The Next Step in AI: Navigating Chaos

The very first inklings of AI were really rule-based. That turns out to be a very good match for conventional computing, where you process one instruction at a time. But eventually you run out of the ability to tackle problems because, frankly, our behavior is not completely rule-based. And current AI has essentially no notion of time. There’s nothing that would be the equivalent of an event and a trigger. Neuromorphic [computing] is an example of going one step further and saying, “Alright, what if I build time into the processor?” That notion of time and interaction and feedback is an important advance beyond what we’ve been able to do today. A neuromorphic computing system might be able to simulate a chaotic system more readily than conventional computing. There are a number of things that are chaotic at some level. Traffic is an example. Weather is an example. There are countless decisions you make every day where you are balancing multiple constraints and maybe don’t find the perfect answer, but you find a good enough answer quickly. Well, that’s exactly the kind of thing that we think we could do with these kinds of systems—that we can essentially pose the problem of navigating through obstacles and finding a good enough route more quickly, with less computational effort, than the exhaustive trial with different combinations.


Quantum Computers Are a Decade Away (With One Big Caveat)

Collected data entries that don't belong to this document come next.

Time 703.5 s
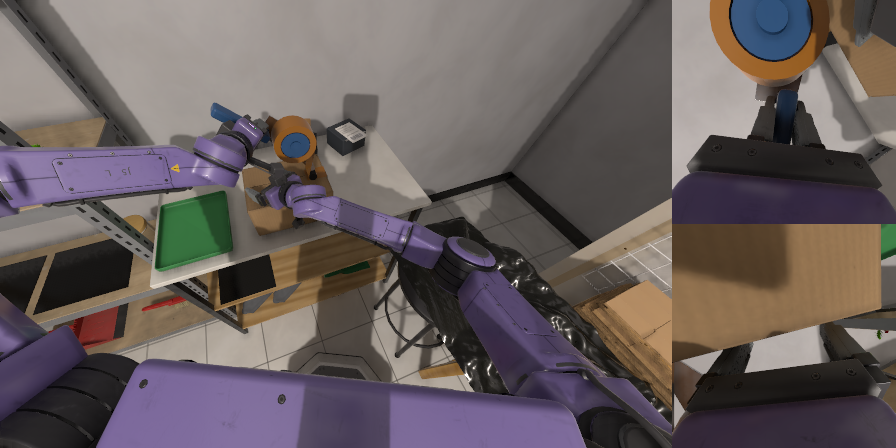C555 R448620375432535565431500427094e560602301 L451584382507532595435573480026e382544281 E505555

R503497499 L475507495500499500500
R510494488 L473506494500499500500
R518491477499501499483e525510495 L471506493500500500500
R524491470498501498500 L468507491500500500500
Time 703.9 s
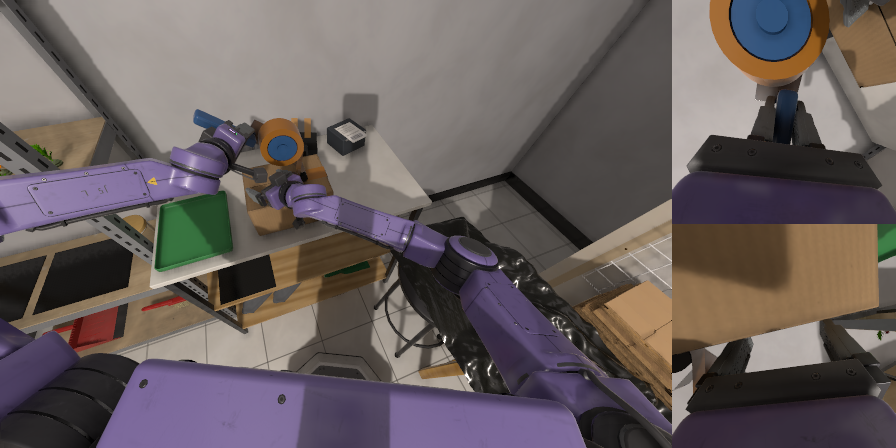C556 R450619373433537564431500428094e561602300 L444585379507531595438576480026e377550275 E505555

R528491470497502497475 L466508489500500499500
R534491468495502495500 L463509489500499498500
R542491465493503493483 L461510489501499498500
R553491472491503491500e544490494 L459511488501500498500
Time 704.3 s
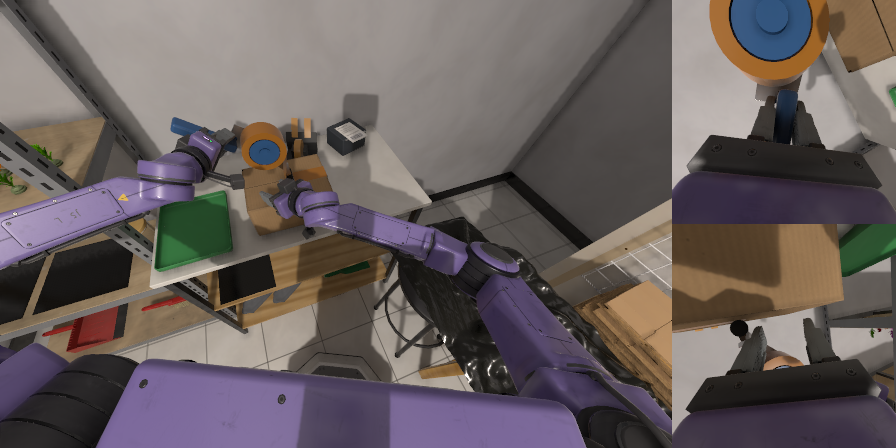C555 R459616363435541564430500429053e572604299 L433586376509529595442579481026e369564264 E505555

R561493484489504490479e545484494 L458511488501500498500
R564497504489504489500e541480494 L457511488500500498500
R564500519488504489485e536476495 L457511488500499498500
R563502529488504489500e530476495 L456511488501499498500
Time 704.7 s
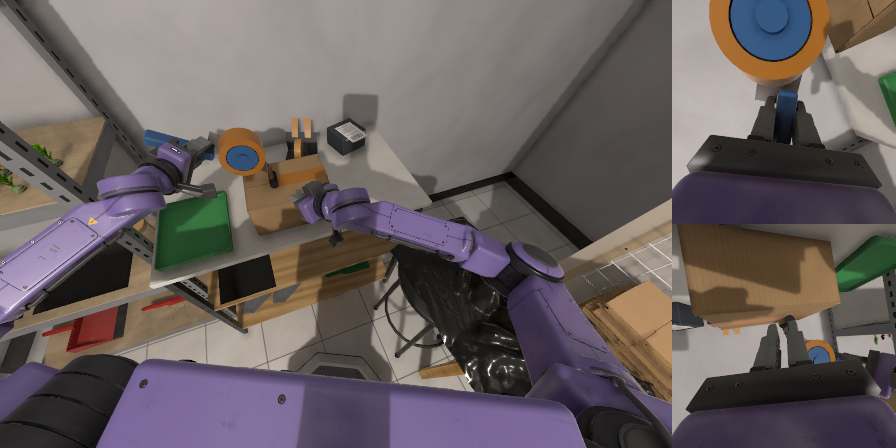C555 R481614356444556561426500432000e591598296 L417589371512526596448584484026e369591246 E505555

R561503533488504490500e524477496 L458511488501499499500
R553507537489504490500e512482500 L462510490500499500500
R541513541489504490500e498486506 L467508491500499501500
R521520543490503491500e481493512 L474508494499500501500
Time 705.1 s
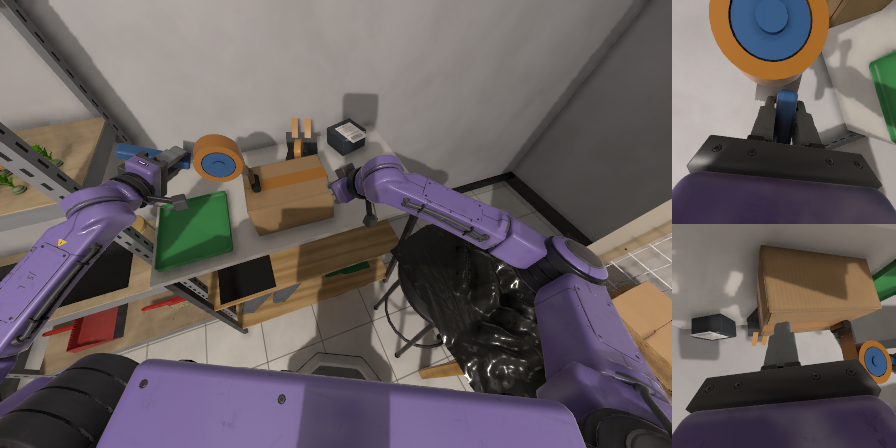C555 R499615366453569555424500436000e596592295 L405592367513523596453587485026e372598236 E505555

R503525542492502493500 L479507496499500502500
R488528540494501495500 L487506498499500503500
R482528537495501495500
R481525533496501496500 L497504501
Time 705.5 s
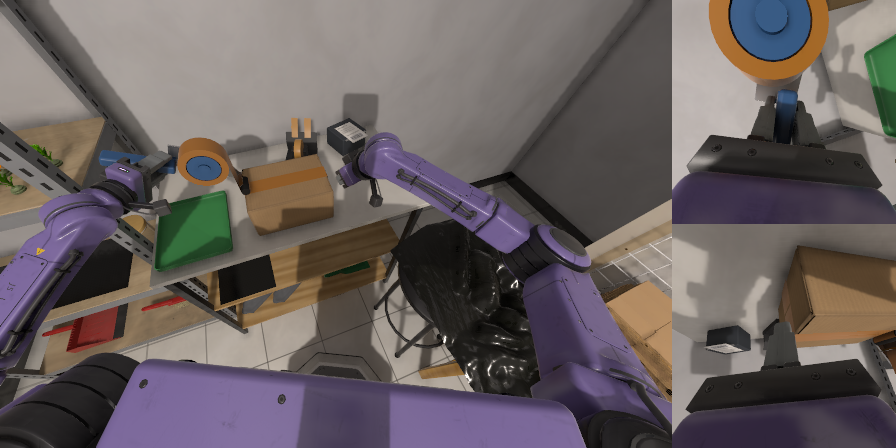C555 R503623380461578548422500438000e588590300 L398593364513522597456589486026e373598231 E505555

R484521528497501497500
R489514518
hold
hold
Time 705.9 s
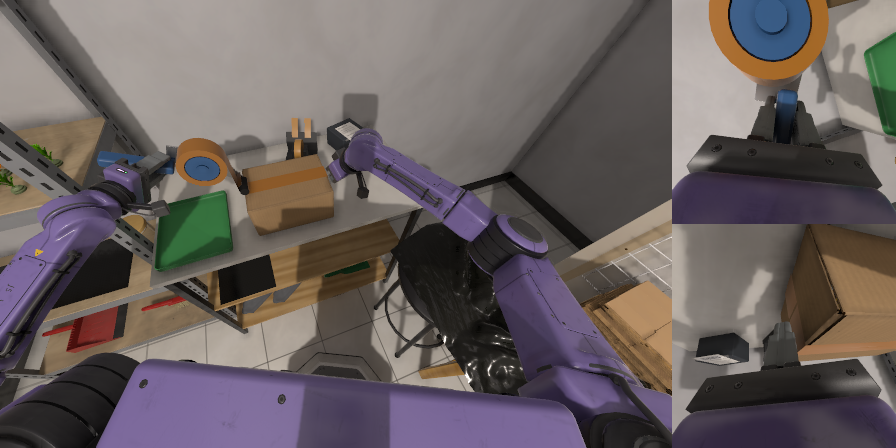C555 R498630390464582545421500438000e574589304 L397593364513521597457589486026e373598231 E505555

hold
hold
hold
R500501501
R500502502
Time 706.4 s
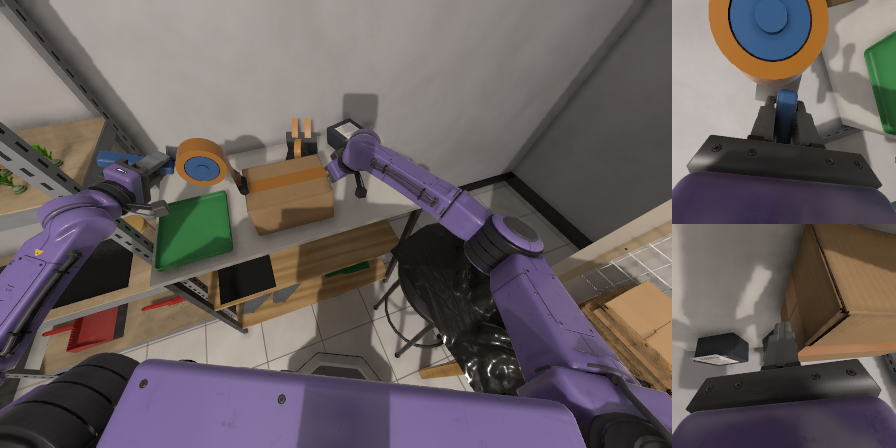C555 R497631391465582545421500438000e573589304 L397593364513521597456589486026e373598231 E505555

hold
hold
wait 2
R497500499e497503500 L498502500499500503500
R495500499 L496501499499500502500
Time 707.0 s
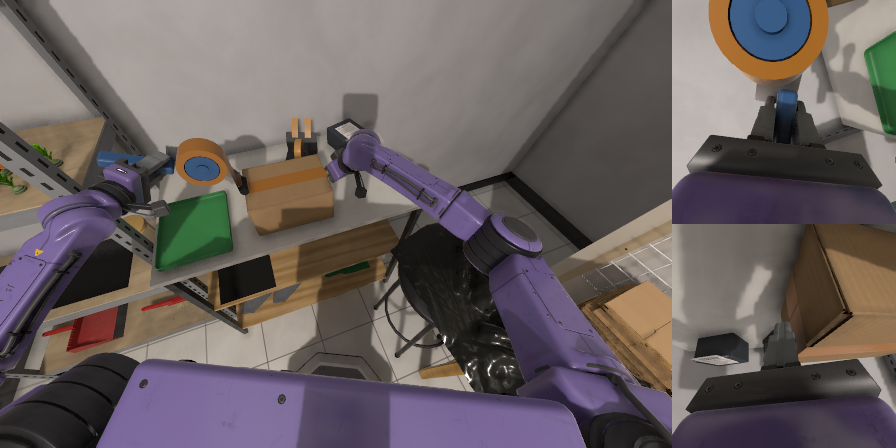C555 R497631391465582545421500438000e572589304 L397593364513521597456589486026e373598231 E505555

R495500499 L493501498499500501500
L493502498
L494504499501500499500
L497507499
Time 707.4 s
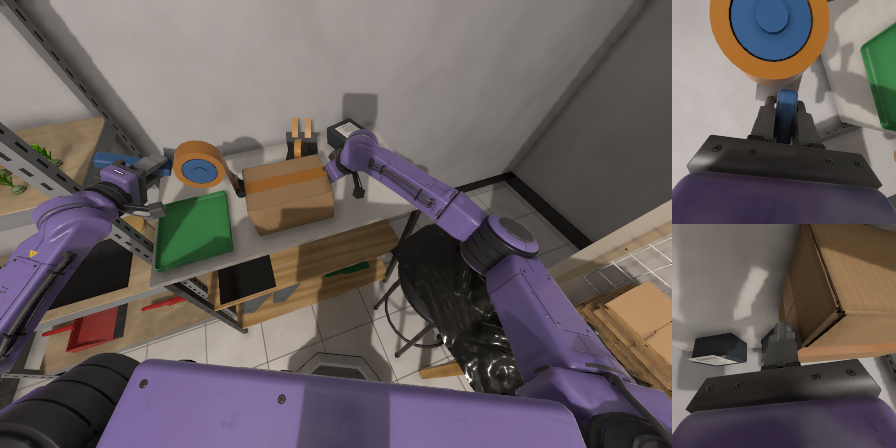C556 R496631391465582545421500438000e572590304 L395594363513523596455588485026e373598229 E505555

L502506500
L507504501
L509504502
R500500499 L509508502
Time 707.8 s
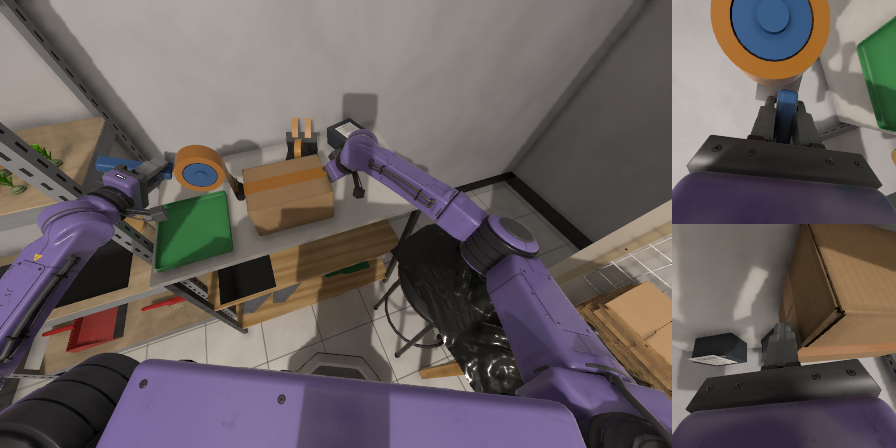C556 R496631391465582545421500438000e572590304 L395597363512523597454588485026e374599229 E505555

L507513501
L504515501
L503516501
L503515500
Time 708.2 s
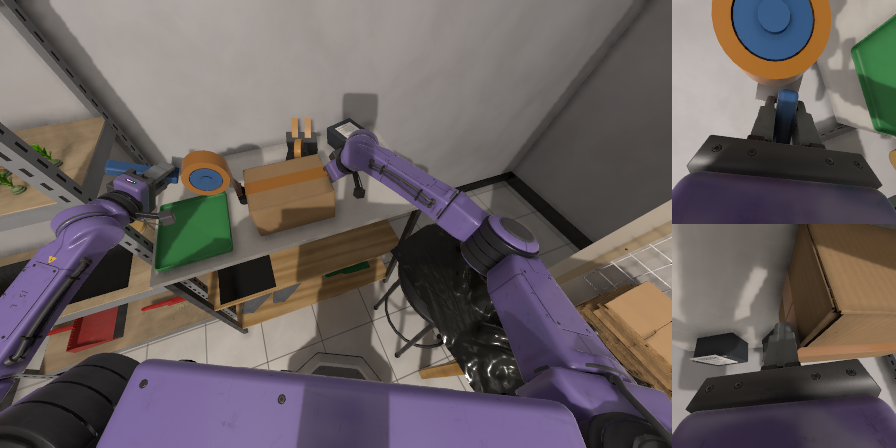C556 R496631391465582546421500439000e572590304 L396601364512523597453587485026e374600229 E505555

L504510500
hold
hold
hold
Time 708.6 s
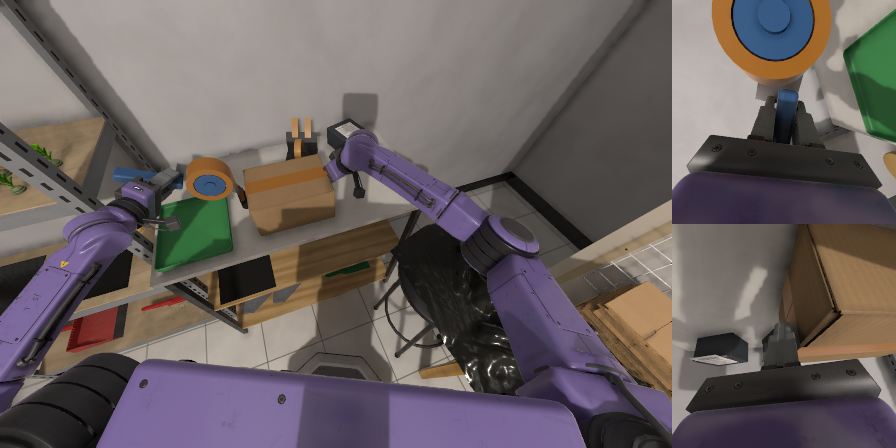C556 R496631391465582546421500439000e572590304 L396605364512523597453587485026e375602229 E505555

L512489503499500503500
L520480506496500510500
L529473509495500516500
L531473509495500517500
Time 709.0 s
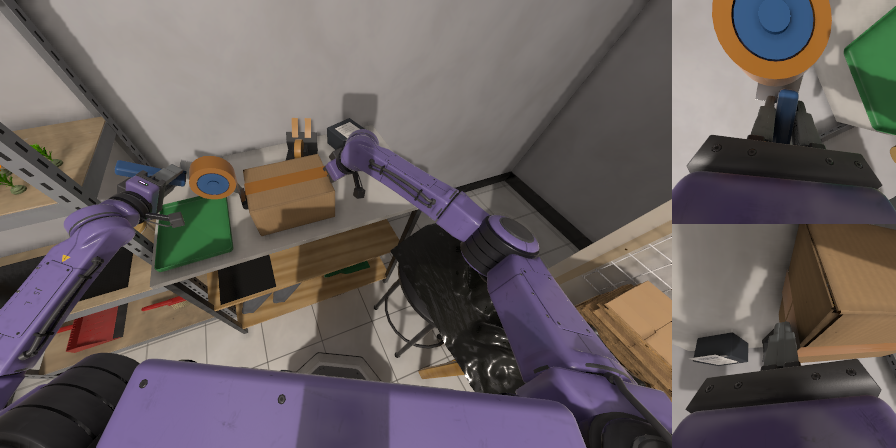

We say [we’re] about 10 years away [from widespread quantum computing use]. When we started three years ago, we said about a dozen years with a pretty big error bar. There will be people that will say, “Well, we’ll have systems sooner than that,” and I would agree with that. But those systems are not necessarily big enough to solve the kinds of problems that people are really interested in doing. We intend to build an engineering-scale system in the next few years. Maybe in the 500-, 1,000-qubit range. If you want to simulate a drug molecule, you’re going to need qubits in the millions. It’s obviously difficult to predict that a better way to simulate a drug will make a better drug. Today the best way to figure out if a drug works is to make the drug and test it. When we’re successful with quantum computing, we can start to simulate things that we can only do experiments on today. That will accelerate the rate that we can look through different materials. That doesn’t guarantee we’ll have a better material, but it helps the front end of the process.